Sentence had been pronounced by Pilate – Pilate gave him to the soldiers. At that particular moment Jesus had no identity other than being a base criminal. His male disciples had all left him. His female disciples were there – but, in that society at that time, they had zero relevance.
In the two earlier Court hearings – the Jewish Sanhedrin and the Roman Bema – no one had even attempted to say he was the Son of God, let alone testify as to the wisdom of his teaching, his great compassion for the poor, and his miracles on behalf of the suffering and the needy.
Mathew describes Pilate by using the Greek word hegemon translated “governor”. We get our English word “hegemony” from it. Do those individuals with hegemony in our world get their hands dirty?

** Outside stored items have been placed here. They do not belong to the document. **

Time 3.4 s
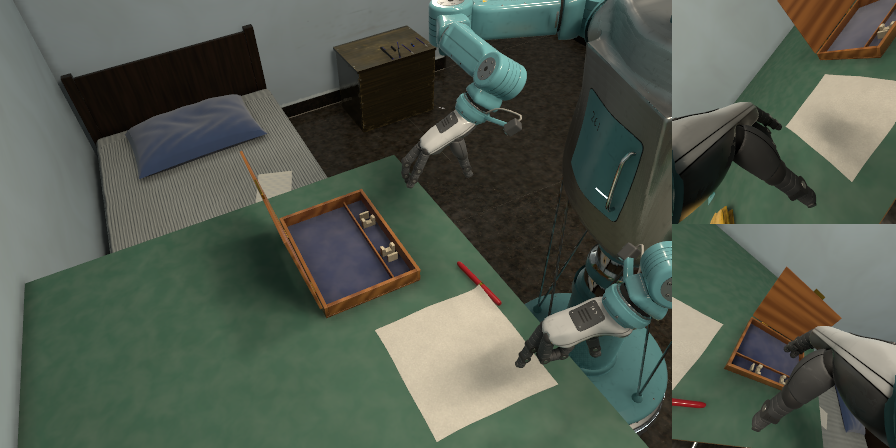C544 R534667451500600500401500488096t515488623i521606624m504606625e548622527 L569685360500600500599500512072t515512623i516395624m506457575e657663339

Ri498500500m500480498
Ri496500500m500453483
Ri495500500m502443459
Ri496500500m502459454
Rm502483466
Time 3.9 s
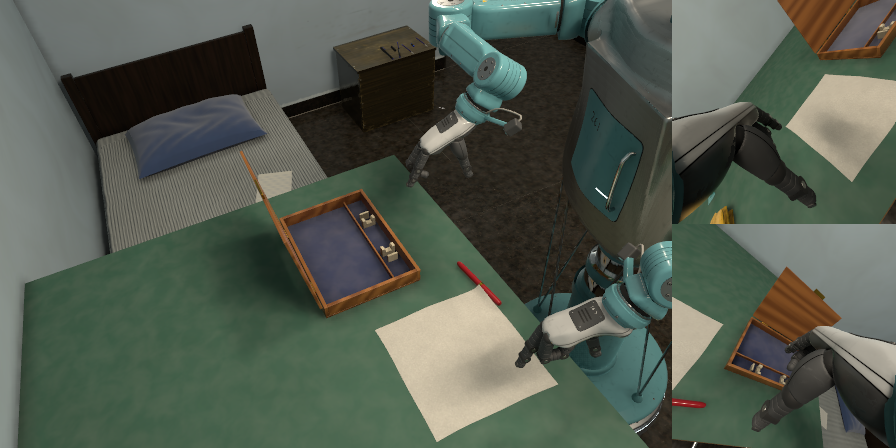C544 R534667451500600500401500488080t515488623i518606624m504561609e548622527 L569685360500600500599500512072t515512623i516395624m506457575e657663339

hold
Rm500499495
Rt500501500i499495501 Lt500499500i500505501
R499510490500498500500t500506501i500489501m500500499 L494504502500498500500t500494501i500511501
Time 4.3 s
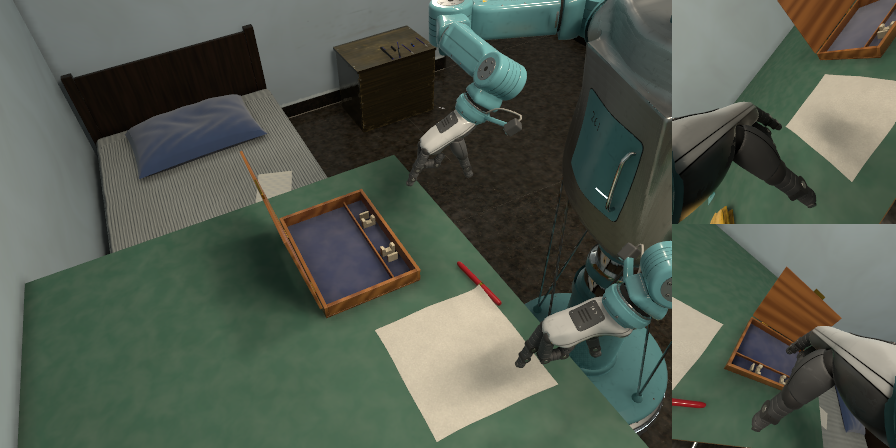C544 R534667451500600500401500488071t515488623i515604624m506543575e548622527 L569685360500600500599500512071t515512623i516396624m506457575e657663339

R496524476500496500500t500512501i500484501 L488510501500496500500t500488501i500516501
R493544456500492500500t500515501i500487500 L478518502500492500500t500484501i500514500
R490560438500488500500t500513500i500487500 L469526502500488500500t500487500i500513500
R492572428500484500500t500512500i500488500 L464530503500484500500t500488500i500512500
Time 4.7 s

The hegemon there in AD 30 gave Jesus to part of his army to be dealt with. A cohort of 600 brutalised soldiers. They took him inside their HQ – where they had hegemony. This was a kind of Guantanamo Bay black site.

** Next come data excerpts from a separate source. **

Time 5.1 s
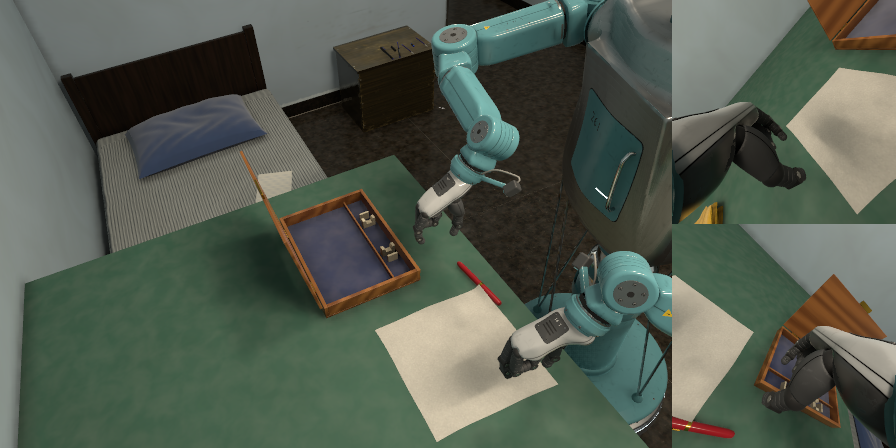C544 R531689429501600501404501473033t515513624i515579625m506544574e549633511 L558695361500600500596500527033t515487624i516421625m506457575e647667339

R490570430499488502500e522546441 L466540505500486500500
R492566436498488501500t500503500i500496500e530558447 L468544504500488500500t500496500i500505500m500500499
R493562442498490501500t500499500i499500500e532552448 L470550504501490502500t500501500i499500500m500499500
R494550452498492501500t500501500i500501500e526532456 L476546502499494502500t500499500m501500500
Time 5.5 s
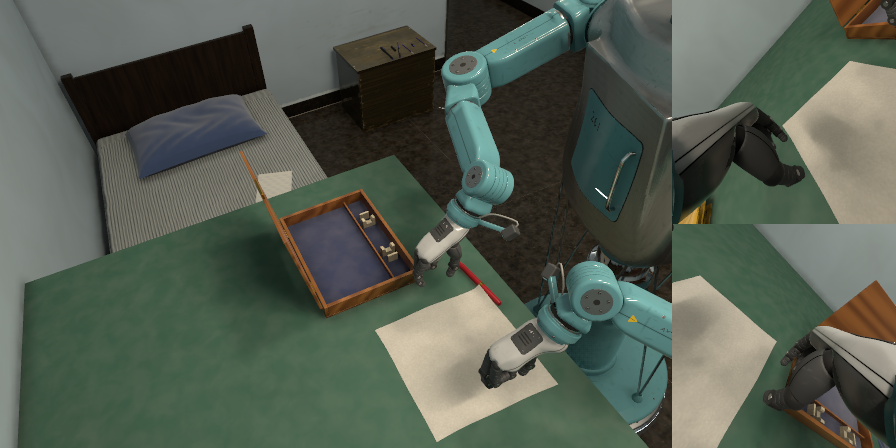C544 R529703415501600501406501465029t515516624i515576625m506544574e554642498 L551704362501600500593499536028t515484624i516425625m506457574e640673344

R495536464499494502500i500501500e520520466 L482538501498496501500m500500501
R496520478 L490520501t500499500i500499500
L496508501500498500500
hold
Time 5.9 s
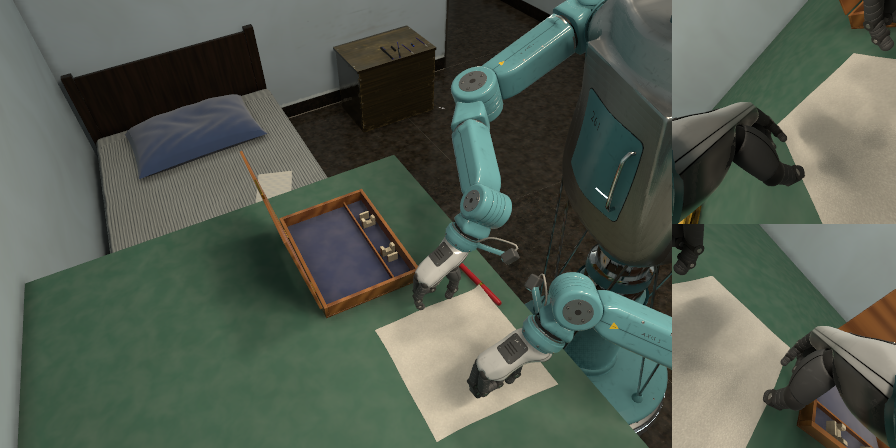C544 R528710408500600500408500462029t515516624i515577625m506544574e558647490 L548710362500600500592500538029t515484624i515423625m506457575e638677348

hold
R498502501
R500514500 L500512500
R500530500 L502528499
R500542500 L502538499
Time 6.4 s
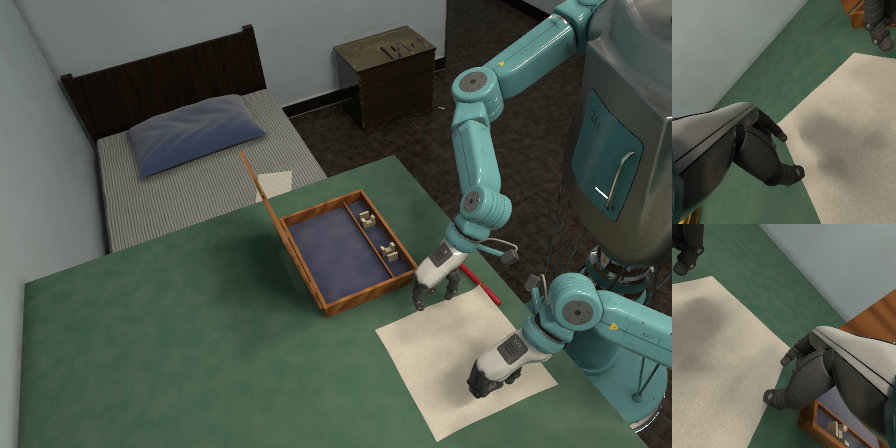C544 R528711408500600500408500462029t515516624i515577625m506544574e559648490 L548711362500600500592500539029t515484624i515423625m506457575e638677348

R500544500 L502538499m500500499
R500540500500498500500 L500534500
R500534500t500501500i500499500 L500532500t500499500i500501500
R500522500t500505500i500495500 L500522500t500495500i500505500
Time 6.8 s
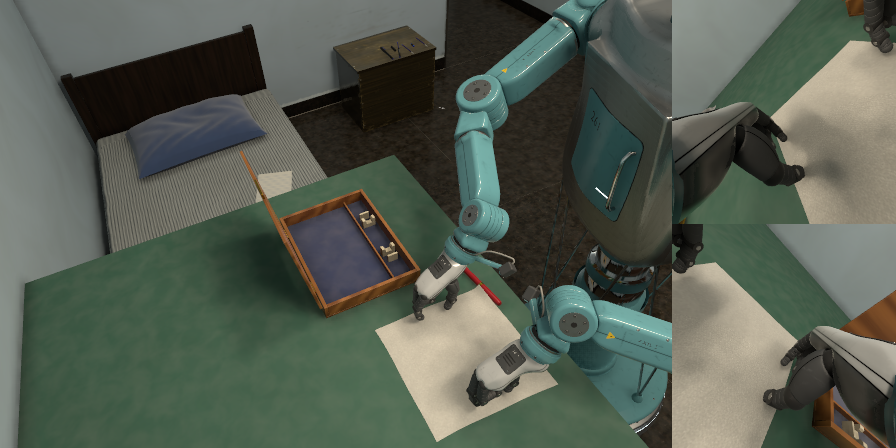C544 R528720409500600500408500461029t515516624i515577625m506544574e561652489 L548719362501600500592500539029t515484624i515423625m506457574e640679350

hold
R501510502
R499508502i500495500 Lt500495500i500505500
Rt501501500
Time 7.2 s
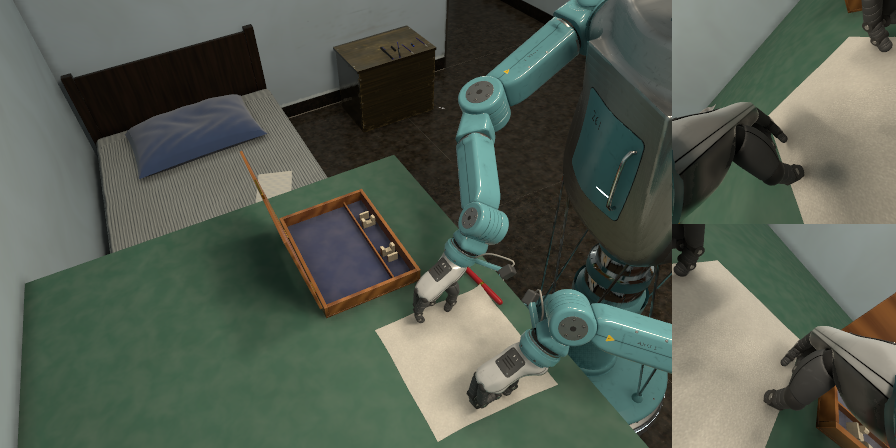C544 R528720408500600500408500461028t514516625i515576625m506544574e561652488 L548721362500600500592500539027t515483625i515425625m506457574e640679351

What the soldiers did there is recorded by Matthew – but, I suspect, only in part. He wrote: They took off his clothes and put a purple robe on him. Then they twisted thorns together to make a crown. They placed it on his head. They put a reed in his right hand. Then they fell on their knees in front of him and made fun of him. “We honour you, king of the Jews!” they said. They spit on him. They hit him on the head with the reed again and again. After they had made fun of him, they took off the robe. They put his own clothes back on him. Then they led him away to nail him to a cross. (NIV Readers Edition)
How often do you find that a cartoonist has actually revealed the hidden truth behind the news? Unwittingly the soldiers were cartoonists. • A naked man, but with a blood-coloured robe. • A throne-less man, but with a crown of tangled thorns. • A powerless man, but with a grass reed as sceptre. • A ridiculed man, but repeated words, “Rejoice – you are the King of the Jews.”